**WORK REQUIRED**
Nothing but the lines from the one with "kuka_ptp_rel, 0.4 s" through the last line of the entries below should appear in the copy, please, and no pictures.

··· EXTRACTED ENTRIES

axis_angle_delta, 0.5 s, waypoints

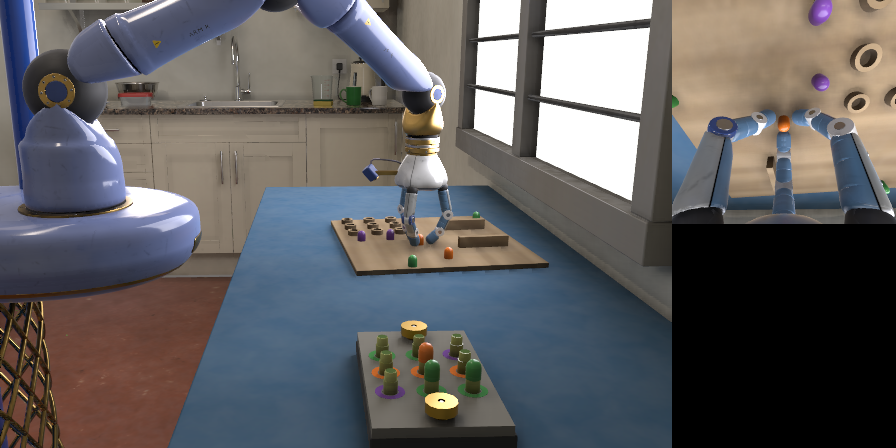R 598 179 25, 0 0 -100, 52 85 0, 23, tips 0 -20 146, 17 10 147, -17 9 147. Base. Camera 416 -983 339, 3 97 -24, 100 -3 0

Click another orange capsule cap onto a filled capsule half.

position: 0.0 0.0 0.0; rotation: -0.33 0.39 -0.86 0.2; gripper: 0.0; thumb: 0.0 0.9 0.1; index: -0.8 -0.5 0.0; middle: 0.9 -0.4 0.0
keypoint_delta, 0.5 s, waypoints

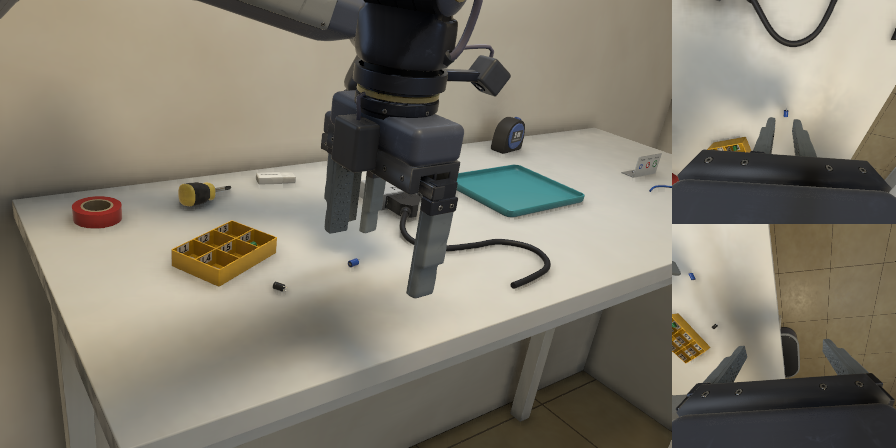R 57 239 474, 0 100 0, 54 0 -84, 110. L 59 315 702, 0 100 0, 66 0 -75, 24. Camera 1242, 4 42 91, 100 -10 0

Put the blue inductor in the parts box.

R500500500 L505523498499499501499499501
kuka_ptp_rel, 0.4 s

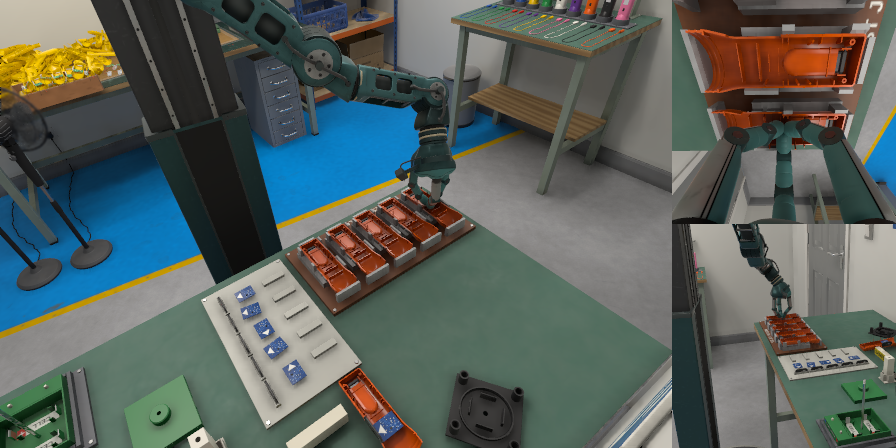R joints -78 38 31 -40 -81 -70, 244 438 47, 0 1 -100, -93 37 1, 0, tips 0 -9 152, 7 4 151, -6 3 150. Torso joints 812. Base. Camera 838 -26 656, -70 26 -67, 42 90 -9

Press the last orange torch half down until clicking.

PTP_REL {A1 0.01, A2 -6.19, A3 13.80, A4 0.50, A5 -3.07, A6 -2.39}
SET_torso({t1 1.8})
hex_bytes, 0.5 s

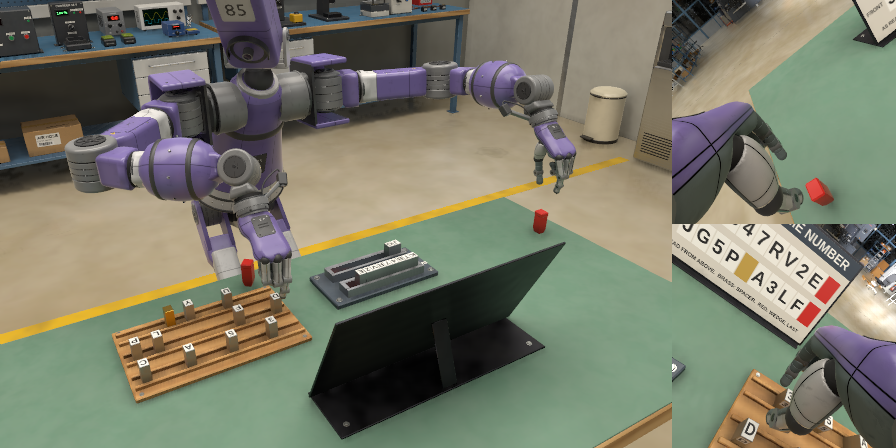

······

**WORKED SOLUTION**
kuka_ptp_rel, 0.4 s

R joints -78 38 31 -40 -81 -70, 244 438 47, 0 1 -100, -93 37 1, 0, tips 0 -9 152, 7 4 151, -6 3 150. Torso joints 812. Base. Camera 838 -26 656, -70 26 -67, 42 90 -9

Press the last orange torch half down until clicking.

PTP_REL {A1 0.01, A2 -6.19, A3 13.80, A4 0.50, A5 -3.07, A6 -2.39}
SET_torso({t1 1.8})
hex_bytes, 0.5 s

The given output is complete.